The Celo Validator Community: Security Audits and Lessons Learned
cLabs working on Celo created a validator challenge before the launch of the Celo platform to aid in validator operational experience and to establish security best practices for the Celo community. The Great Celo Stake Off (“TGCSO”) ran on Baklava, Celo’s incentivized testnet. TGCSO operated in phases, with each phase focusing on a different part of the protocol or infrastructure.
cLabs worked with MultiSig, a blockchain security consulting company, to help perform an audit of the validator nodes on the Celo testnet. We believe that this was the first Proof of Stake (PoS) network that conducted a comprehensive audit to encourage validators to focus on their security practices. MultiSig provided this support during Phase 3, “Become a Master Validator,” of TGSCO. MultiSig and cLabs performed audits between February 10, 2020 and February 18, 2020.
This blog post describes a high-level overview of the results and scope of the audits. We will also delve deeper into some of the findings of the audit.
Results and Impact
We audited a total of 56 validators. 36 validators received an audit score of 80 or more and received the "Master Validator" badge. The highest score any team received was 130 and the lowest was 20.
We hope that this audit increased the overall security posture of the Celo network. In addition, the audit contributed to an increased level in security of the blockchain ecosystem since many validators were part of other blockchain networks.
Several validators complemented the audit team for helping them take action to secure their infrastructure. The validators acknowledged that their security posture and knowhow was strengthened after the audit.

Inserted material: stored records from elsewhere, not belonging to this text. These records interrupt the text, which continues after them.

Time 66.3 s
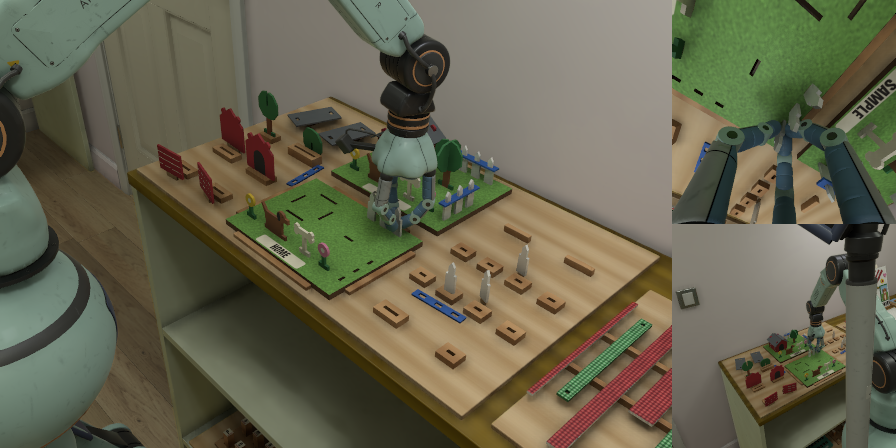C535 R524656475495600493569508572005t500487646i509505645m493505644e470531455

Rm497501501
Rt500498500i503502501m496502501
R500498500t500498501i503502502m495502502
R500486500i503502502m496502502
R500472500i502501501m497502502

We realized that Celo had a robust and thriving ecosystem. We were overwhelmed with the friendliness of the validator community even though these validators were semi-anonymous and situated around the globe.
Scope And Testing Methodology
On the Celo network validators were running three nodes to support the PoS infrastructure – Validator, Proxy, and Attestation Service. In addition, validators were also expected to run a standby validator for redundancy. We used industry standard best security practices to review the configurations on these nodes.

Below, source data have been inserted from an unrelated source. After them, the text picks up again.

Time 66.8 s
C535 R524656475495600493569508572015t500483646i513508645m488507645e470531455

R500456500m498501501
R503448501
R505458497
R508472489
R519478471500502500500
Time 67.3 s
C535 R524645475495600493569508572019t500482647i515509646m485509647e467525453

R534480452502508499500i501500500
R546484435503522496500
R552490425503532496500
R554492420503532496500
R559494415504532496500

Each audit included three steps that were performed during a screen share session between the auditor and the validator.
Automated data collection: An automated scan was performed using a custom audit script developed by cLabs. Note: The script did not perform any intrusion or penetration testing like activity. It involved only the collection of configuration data and did not involve collection of any sensitive data such as passwords, secrets, or user files. In addition, the validators had the option to keep the data locally and not send it back to us. For those that agreed, the audit data was sent over a secure connection.
Manual testing: The validators were asked to perform some manual tests during the audit screen share sessions.

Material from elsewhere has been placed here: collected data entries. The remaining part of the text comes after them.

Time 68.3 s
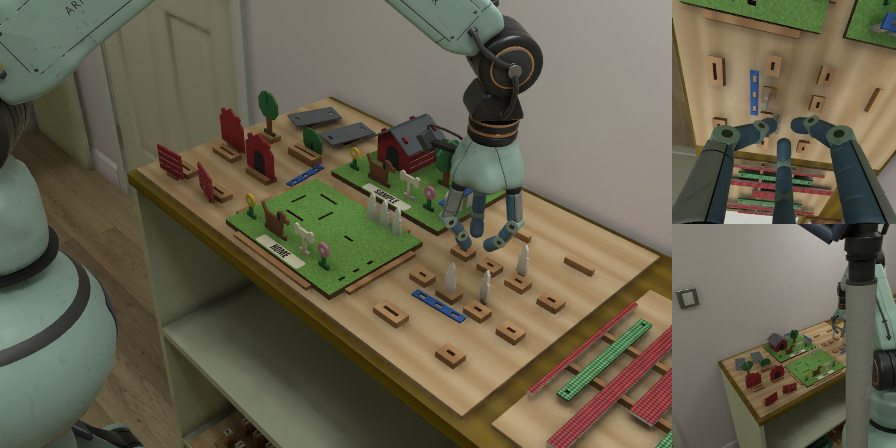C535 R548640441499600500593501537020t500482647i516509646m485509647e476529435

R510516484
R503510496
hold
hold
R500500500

Survey questions: Survey questions regarding infrastructure were asked as a part of this audit.
We used a walkthrough document that helped us conduct these three steps and can be found here.
We also created an internal playbook that contained commands, tools, and other logistical steps for the audits. We wanted to ensure that the script files and the audit output files were not tampered with. We used the sha256sum utility to validate tampering. We also wanted to ensure the tool itself was not tampered with. We asked the validators to perform a sha256sum of a phrase of our choosing and it was unique to each validator. We compared the result with the result on our end.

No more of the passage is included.